結果は、(1)と(2)が多かったけれども、3つとも過半数にならず、議会内部で(1)と(2)の意見が対立した結果、得票が最も少なかった「合併しない」という結論が選ばれました。合併を選んだ人が多数だったのに、少数の意見に決まってしまったのです。
これは極端な例かもしれませんが、設問の作り方によっては、投票結果をどう判断するか難しい場合もあるということを念頭に置く必要があります。

受講者との質疑応答

Q1.「厚田・浜益との合併」、「札幌との合併」、「現状のまま」のメリット・デメリットをそれぞれお聞かせください。
A1.非常に難しい質問です。その人の立場が異なると、同じ事がメリットにもデメリットにもなります。また、前提をどうするかによっても変わるものです。「現状のまま」と言っても、行政サービスを現状のまま維持できる可能性はないでしょう。合併のメリット・デメリットは、我々専門家が長い時間議論しても、最後は「分からない」というところに落ち着いてしまいます。

Q2.財政シミュレーション(広報3月号折り込みパンフレット参照)では、合併した方が財政的に有利となっているようですが本当ですか?
A2.現在公表されているものは、一次推計といって、一定の仮定のもとに同じ条件で計算したものですが、合併に伴う財政支援と人件費の削減効果などがあり、合併した方が有利な結果になるのは当然です。本当にそうなるかは、これから作る新市建設計画などの事業費も織り込んだ二次推計を見なければ何とも言えないでしょう。
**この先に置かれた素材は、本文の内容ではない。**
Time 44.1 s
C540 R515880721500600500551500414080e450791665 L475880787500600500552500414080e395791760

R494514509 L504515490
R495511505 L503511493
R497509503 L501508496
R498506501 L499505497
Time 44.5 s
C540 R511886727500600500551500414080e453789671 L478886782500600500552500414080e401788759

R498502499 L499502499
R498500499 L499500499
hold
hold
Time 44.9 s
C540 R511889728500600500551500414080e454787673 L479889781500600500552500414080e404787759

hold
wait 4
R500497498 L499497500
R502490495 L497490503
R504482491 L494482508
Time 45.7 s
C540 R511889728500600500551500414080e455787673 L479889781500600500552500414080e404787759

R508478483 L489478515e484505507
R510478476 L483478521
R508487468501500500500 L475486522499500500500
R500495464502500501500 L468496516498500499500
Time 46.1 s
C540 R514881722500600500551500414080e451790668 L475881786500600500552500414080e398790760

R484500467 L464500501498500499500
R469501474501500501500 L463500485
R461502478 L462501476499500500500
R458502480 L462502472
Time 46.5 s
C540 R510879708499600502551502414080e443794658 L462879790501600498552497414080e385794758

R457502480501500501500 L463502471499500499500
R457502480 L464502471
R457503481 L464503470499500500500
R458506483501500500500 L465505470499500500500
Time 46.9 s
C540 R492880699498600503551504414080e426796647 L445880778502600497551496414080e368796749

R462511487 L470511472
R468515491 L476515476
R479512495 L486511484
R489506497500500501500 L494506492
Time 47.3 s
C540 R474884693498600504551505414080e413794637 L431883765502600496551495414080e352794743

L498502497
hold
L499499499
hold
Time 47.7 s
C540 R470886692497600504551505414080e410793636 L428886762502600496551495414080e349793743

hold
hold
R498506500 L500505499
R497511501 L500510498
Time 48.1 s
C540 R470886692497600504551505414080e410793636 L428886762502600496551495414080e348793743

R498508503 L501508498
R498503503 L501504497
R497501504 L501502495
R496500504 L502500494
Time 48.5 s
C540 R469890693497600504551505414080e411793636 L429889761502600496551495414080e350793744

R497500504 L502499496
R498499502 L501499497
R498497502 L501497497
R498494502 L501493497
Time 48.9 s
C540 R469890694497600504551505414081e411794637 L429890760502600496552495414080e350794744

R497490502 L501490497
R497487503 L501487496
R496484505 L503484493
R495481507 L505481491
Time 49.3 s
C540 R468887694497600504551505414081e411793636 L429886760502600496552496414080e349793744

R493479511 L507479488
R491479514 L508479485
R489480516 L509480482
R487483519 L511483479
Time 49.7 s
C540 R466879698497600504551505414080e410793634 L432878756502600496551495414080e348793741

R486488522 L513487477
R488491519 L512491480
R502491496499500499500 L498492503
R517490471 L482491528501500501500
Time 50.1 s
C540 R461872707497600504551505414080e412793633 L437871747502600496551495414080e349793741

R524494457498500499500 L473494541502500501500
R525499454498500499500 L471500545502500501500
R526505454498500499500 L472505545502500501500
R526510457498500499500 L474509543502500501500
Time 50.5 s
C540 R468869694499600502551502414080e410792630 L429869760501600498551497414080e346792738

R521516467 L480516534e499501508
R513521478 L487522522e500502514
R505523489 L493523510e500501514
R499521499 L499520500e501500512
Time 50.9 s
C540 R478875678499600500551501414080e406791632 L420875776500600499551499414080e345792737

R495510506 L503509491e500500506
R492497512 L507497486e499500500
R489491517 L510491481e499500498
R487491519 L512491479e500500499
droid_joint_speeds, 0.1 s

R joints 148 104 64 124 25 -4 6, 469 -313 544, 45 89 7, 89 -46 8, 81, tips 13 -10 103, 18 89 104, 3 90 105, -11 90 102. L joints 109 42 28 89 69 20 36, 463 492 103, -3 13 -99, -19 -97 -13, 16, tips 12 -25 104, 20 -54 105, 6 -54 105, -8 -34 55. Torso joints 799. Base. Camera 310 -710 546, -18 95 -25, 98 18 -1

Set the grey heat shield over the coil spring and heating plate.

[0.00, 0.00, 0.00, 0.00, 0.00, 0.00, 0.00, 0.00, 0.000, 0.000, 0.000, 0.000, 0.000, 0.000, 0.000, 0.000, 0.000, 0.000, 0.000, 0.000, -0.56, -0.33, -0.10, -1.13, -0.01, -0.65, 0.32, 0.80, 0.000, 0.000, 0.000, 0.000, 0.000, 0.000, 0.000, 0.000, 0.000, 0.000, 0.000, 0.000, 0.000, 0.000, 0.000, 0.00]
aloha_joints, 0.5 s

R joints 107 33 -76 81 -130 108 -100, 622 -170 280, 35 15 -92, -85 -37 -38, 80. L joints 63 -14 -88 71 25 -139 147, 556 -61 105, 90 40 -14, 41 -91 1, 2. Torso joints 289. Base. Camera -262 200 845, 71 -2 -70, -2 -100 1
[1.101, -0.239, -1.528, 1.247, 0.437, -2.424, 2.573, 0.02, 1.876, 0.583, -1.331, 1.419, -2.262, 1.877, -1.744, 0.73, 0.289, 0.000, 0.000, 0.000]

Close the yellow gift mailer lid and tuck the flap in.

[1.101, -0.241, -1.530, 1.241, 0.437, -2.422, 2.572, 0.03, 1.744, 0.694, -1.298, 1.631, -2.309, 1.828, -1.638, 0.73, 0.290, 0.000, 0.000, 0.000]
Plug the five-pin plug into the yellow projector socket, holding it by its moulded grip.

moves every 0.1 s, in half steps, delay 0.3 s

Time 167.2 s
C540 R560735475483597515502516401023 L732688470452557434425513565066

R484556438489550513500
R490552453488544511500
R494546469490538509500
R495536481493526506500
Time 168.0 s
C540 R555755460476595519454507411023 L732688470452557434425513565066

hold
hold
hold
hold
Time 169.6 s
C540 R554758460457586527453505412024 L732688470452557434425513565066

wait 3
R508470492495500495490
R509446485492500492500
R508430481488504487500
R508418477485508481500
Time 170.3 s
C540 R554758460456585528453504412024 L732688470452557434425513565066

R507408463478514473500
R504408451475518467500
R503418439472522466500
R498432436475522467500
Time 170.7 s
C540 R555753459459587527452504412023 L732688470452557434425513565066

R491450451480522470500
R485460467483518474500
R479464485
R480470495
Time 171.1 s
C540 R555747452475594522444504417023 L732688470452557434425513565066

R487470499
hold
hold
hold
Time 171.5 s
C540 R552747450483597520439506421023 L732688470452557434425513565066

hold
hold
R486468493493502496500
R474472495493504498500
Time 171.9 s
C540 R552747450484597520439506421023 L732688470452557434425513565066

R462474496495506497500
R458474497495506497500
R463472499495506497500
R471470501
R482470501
Q3.住民が合併の是非を判断する場合のポイントは何ですか?
A3.いろいろな要素が考えられますが、石狩市として本当に得か損かが、一つの判断基準になると思います。
石狩市・厚田村・浜益村合併協議会は、ほかの協議会と違って、判断材料を示すことを目的に作られた協議会ですから、今後協議会が作る「合併するとした場合の姿」と市が作る「合併しない場合の姿」を見比べ、どちらが得かを皆さんで考えるということになると思います。